- Added Final Report! :D
- Added a Milestone Report section at the end and a doc link.

Accelerate tensor operations via tensor native processor

https://tensor-native-processor.github.io/

We are going to develop a tensor native processor and a compiler to accelerate tensor operations, such as tensor multiplication.

We want to create a new tensor processor that is native to tensor operations. Compared to existing tensor processors, we want to make the following improvements to increase throughput:

- Cache can be organized into matrices to optimize them for tensor operations and instructions. For example, we can transpose a matrix in cache in one clock cycle, which reduces the penalty of matrix transpose.
- To maximize the utilization of systolic arrays, local caches should be able to read data in a diagonal way in one clock cycle.
- Cache should be able to read and write two diagonals simultaneously to keep the systolic array at full utilization.
- Since the computation is static, we can let compilers generate instructions that explicitly manage the cache, instead of LRU. And we can let compilers generate simultaneous instruction streams for each matrix unit for more intelligent work assignment.
- To simplify the matrix core design and leave more transistor area for arithmetic operations, we use the interconnect in a MPI-like way. Then there’s no cache coherence problem and compilers decide when to communicate.
- To implement these improvements, we will design a new compiler and simulator to generate instructions from a given problem, and estimate the time required to complete computation.
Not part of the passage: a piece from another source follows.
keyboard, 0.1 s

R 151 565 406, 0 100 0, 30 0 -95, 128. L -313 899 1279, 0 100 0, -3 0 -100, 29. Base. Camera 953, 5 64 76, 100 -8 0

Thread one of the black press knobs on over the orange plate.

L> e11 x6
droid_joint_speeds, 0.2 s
This problem has the following challenges:

- Work assignment in the compiler is hard. We need to assign individual instructions to different cores, and we want to keep the workload balanced to maximize throughput and prevent cores from stalling. This will require using simulators in a feedback way to generate optimal simultaneous instruction streams. But we need to find out how to use the simulator information.
- Cache assignment is also hard. Compilers need to explicitly determine the location of each matrix (essentially determining when to evict matrices) and when to communicate with other cores or read/write data to DRAM. This requires an overall understanding of how individual matrices are used throughout the execution lifecycle.
- The compiler has to scale over multiple matrix cores, multiple processors or multiple systems. So we need to design an algorithm for the compiler that scales well.
- We need to determine the width of matrix cores (for example, 128x128). Small width leads to low throughput, and large width leads to low utilization and wasted transistor area.
- We need to determine how many matrix cores lead to an overall good performance. This would be helpful to create a processor that is competitive in most workloads.
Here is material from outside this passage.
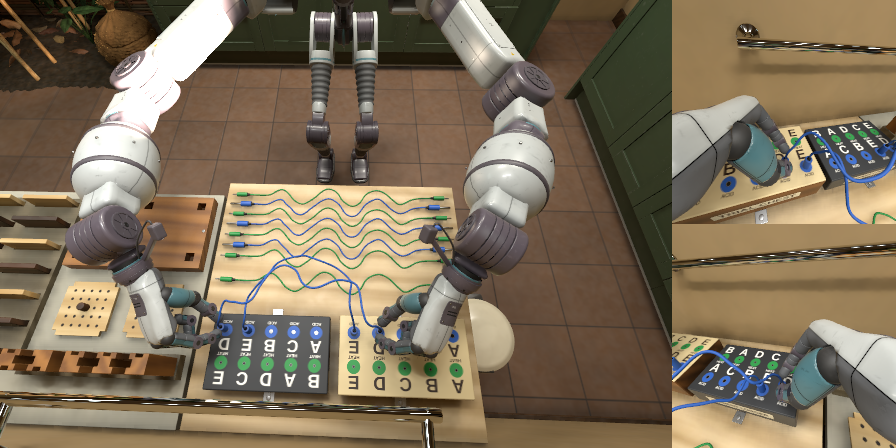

- Code base: we will be starting from scratch.
- Computing: we will be using GHC machines.

- PLAN TO ACHIEVE
- A native tensor processor written in Verilog.
- A simulator that accurately returns the estimated time for our processor to perform various tensor operations.
- A compiler that transforms tensor operations into instruction streams.
- Performance analyses of various work assignment strategies across different tensor operations, sizes and dimensions.

- HOPE TO ACHIEVE
- A compiler that transforms PyTorch/Tensorflow computation graphs into instruction streams.
- Performance analyses of different work assignment strategies across various neural network architectures.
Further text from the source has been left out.